README.md · lmz/rust-stable-diffusion-v2-1 at 31b65681e8fe398ed7d47dcd2e7d82d5386565c6

metadata

license: creativeml-openrail-m
tags:
  - stable-diffusion
  - stable-diffusion-diffusers
  - text-to-image
  - rust
inference: true
extra_gated_prompt: >-
  This model is open access and available to all, with a CreativeML OpenRAIL-M
  license further specifying rights and usage.

  The CreativeML OpenRAIL License specifies:


  1. You can't use the model to deliberately produce nor share illegal or
  harmful outputs or content

  2. CompVis claims no rights on the outputs you generate, you are free to use
  them and are accountable for their use which must not go against the
  provisions set in the license

  3. You may re-distribute the weights and use the model commercially and/or as
  a service. If you do, please be aware you have to include the same use
  restrictions as the ones in the license and share a copy of the CreativeML
  OpenRAIL-M to all your users (please read the license entirely and carefully)

  Please read the full license carefully here:
  https://huggingface.co/spaces/CompVis/stable-diffusion-license
extra_gated_heading: Please read the LICENSE to access this model

This repository hosts weights for a Rust based version of Stable Diffusion. These weights have been directly adapted from the stabilityai/stable-diffusion-2-1 weights, they can be used with the diffusers-rs crate.

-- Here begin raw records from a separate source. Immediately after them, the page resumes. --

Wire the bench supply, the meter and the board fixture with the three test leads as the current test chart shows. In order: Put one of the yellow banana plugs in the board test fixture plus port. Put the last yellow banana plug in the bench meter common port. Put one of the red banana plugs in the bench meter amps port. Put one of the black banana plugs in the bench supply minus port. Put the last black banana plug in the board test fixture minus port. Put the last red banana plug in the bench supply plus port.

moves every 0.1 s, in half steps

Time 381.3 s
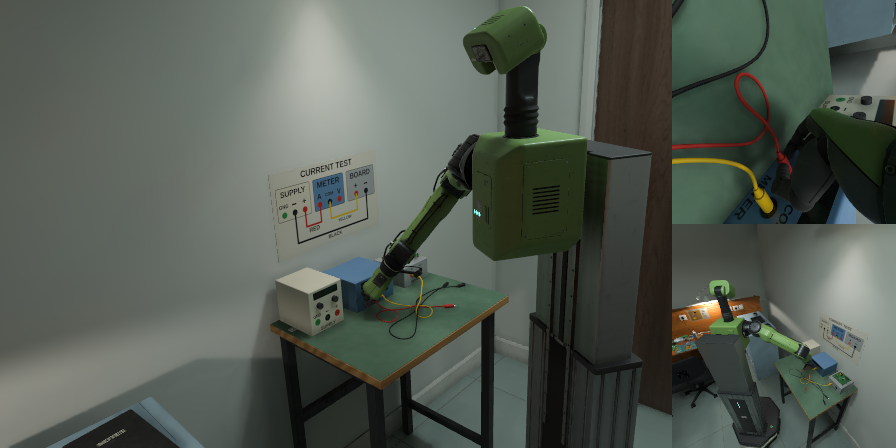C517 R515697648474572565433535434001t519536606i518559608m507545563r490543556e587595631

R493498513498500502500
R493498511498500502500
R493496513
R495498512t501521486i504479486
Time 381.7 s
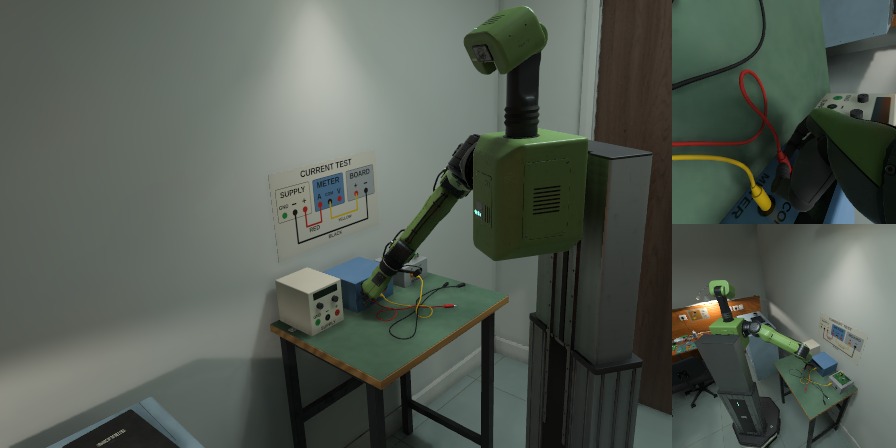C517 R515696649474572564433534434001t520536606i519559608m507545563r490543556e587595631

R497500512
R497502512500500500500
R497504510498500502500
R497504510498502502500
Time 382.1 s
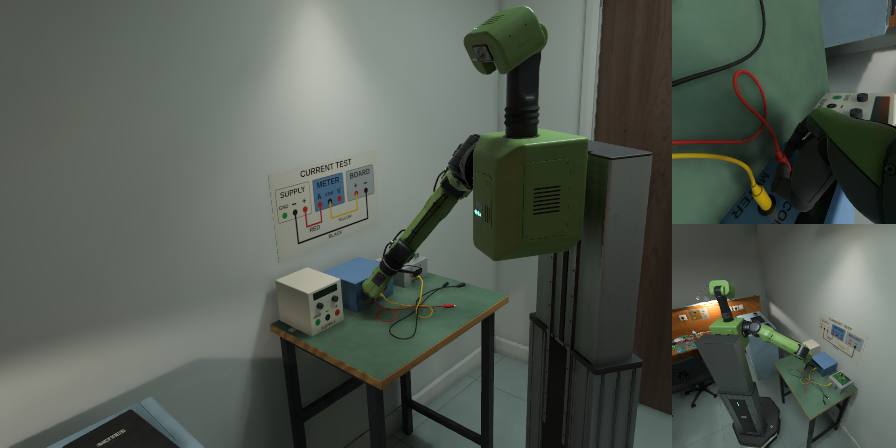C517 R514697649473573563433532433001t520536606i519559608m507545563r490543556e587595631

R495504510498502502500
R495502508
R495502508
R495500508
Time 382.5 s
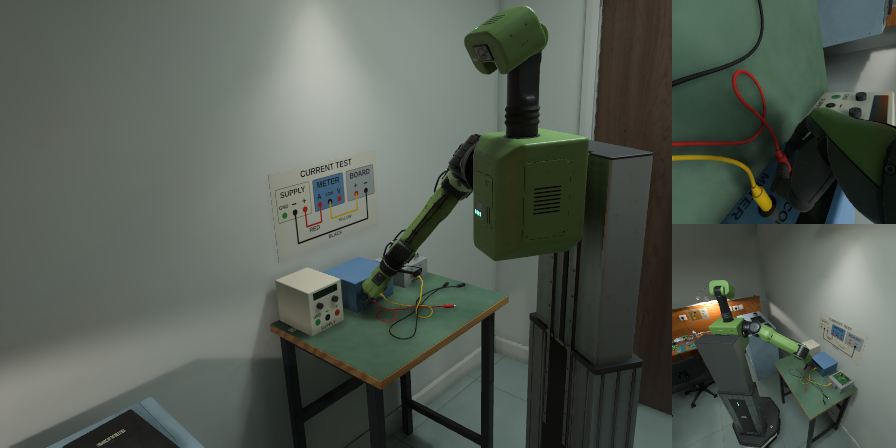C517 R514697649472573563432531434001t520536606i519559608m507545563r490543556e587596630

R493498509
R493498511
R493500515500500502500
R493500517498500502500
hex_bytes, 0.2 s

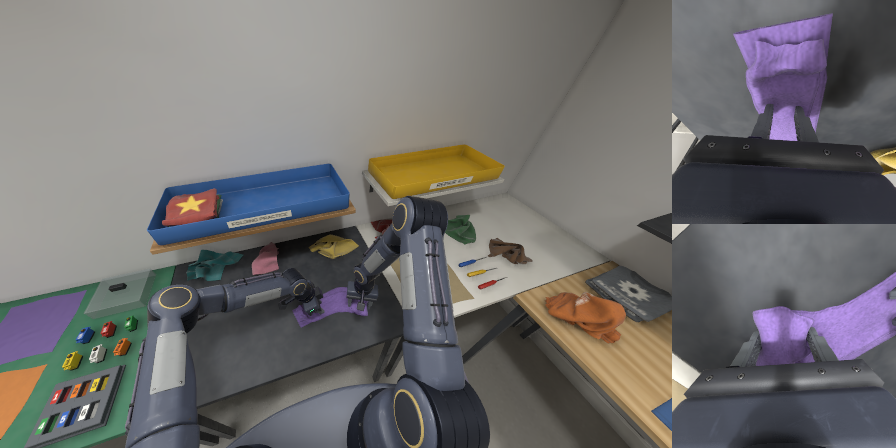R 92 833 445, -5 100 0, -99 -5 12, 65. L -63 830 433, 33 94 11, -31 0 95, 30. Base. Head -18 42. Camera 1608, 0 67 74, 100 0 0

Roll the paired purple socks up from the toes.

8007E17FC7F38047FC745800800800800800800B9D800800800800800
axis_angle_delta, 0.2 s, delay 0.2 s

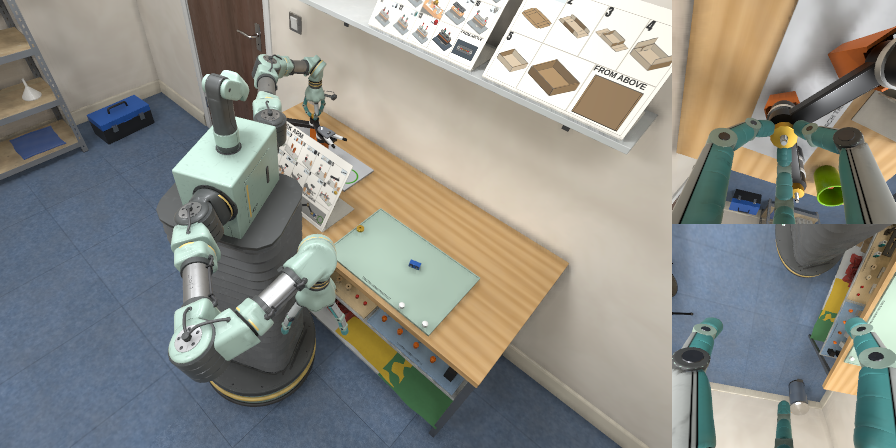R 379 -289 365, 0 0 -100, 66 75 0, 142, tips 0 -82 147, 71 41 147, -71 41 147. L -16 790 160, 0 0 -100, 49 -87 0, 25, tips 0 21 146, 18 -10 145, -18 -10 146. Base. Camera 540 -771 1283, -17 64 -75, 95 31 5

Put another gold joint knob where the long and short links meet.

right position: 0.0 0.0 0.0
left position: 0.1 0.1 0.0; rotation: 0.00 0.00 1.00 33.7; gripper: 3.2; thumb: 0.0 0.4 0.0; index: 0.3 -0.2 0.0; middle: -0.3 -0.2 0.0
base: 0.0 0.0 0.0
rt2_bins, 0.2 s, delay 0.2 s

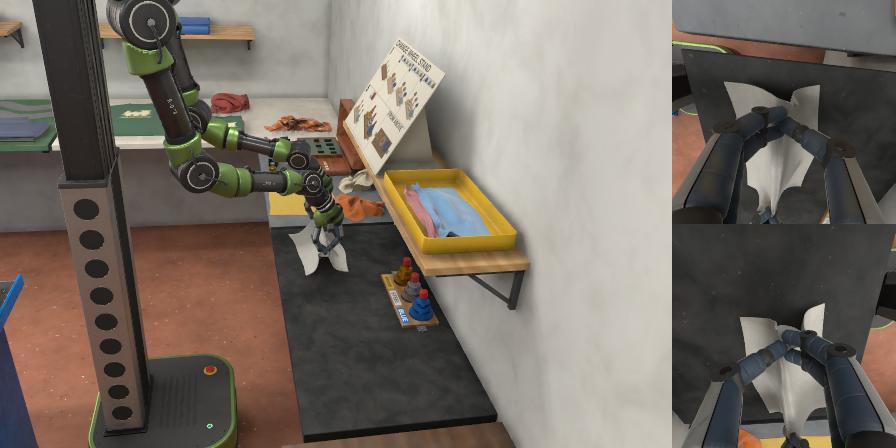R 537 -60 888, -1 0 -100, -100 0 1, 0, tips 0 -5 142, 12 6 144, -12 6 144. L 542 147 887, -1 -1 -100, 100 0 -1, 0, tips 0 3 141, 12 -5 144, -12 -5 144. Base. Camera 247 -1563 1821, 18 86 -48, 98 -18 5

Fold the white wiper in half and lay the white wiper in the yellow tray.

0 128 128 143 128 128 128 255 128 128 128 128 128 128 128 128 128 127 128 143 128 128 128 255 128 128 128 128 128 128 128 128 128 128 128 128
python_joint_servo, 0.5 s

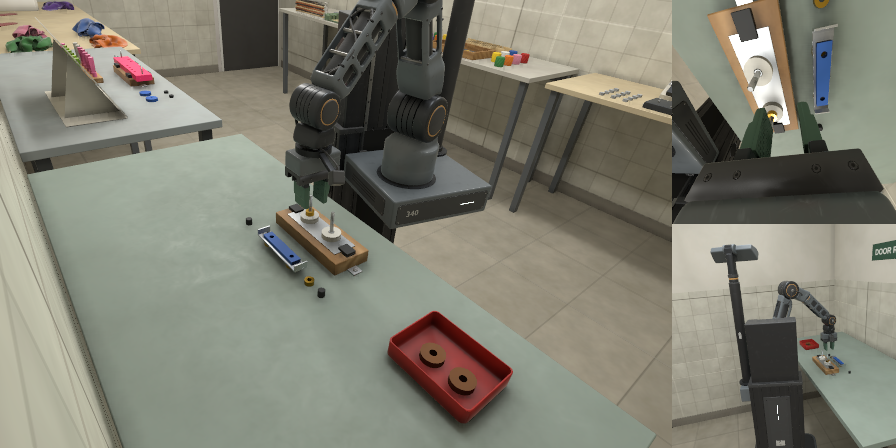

To do so, checkout the diffusers-rs repo, copy the weights in the data/ directory and run the following command:

cargo run --example stable-diffusion --features clap -- --prompt "A rusty robot holding a fire torch."

This is for the image-to-text pipeline, example using the image-to-image and inpainting pipelines can be found in the crate readme.

License

The model details section below is copied from the runwayml version, refer to the original repo for use restrictions, limitations, bias discussion etc.

Model Details

Developed by: Robin Rombach, Patrick Esser
Model type: Diffusion-based text-to-image generation model
Language(s): English
License: CreativeML Open RAIL++-M License
Model Description: This is a model that can be used to generate and modify images based on text prompts. It is a Latent Diffusion Model that uses a fixed, pretrained text encoder (OpenCLIP-ViT/H).
Resources for more information: GitHub Repository, Paper.

Cite as:

@InProceedings{Rombach_2022_CVPR,
    author    = {Rombach, Robin and Blattmann, Andreas and Lorenz, Dominik and Esser, Patrick and Ommer, Bj\"orn},
    title     = {High-Resolution Image Synthesis With Latent Diffusion Models},
    booktitle = {Proceedings of the IEEE/CVF Conference on Computer Vision and Pattern Recognition (CVPR)},
    month     = {June},
    year      = {2022},
    pages     = {10684-10695}
}

Weight Extraction

The weights have been converted by downloading them from the stabilityai/stable-diffusion-2-1 repo, and then running the following commands in the diffusers-rs repo.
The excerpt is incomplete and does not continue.